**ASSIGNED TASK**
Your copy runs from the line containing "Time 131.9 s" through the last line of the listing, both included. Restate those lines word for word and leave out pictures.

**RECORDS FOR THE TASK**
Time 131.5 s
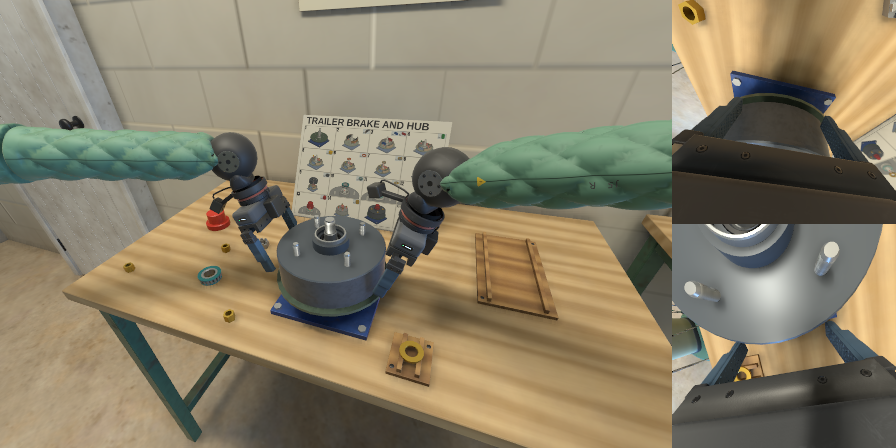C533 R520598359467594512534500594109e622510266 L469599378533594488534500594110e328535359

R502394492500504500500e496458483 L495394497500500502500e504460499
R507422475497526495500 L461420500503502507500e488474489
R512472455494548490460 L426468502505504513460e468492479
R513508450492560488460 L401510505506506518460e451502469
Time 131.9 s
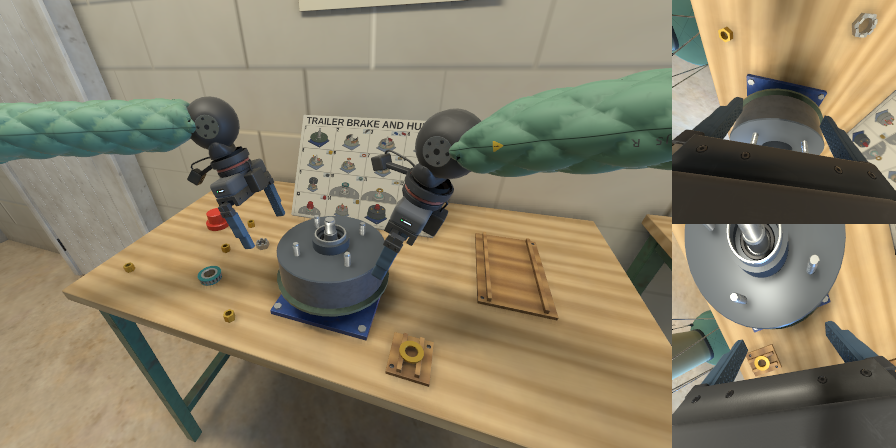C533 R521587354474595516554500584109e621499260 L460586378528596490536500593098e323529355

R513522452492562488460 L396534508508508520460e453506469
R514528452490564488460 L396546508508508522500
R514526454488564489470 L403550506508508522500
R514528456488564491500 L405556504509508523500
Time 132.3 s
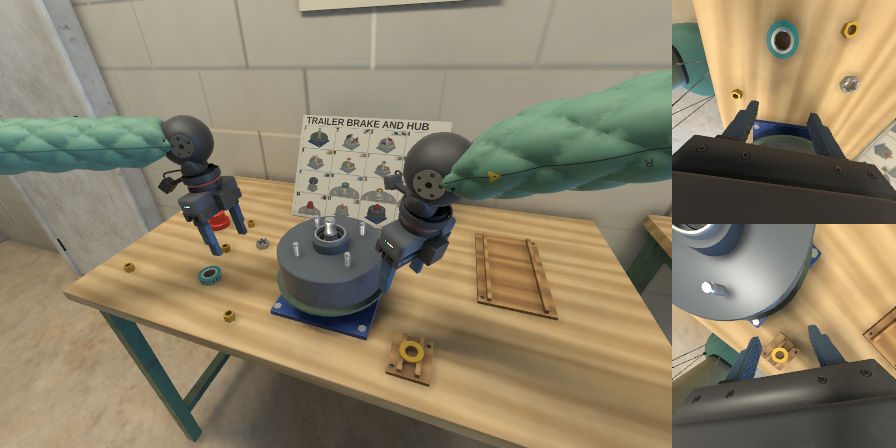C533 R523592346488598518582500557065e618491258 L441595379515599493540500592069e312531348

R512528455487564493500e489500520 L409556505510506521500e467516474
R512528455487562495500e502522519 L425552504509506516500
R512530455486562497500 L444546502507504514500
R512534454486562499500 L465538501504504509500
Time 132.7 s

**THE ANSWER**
Time 131.9 s
C533 R521587354474595516554500584109e621499260 L460586378528596490536500593098e323529355

R513522452492562488460 L396534508508508520460e453506469
R514528452490564488460 L396546508508508522500
R514526454488564489470 L403550506508508522500
R514528456488564491500 L405556504509508523500
Time 132.3 s
C533 R523592346488598518582500557065e618491258 L441595379515599493540500592069e312531348

R512528455487564493500e489500520 L409556505510506521500e467516474
R512528455487562495500e502522519 L425552504509506516500
R512530455486562497500 L444546502507504514500
R512534454486562499500 L465538501504504509500
Time 132.7 s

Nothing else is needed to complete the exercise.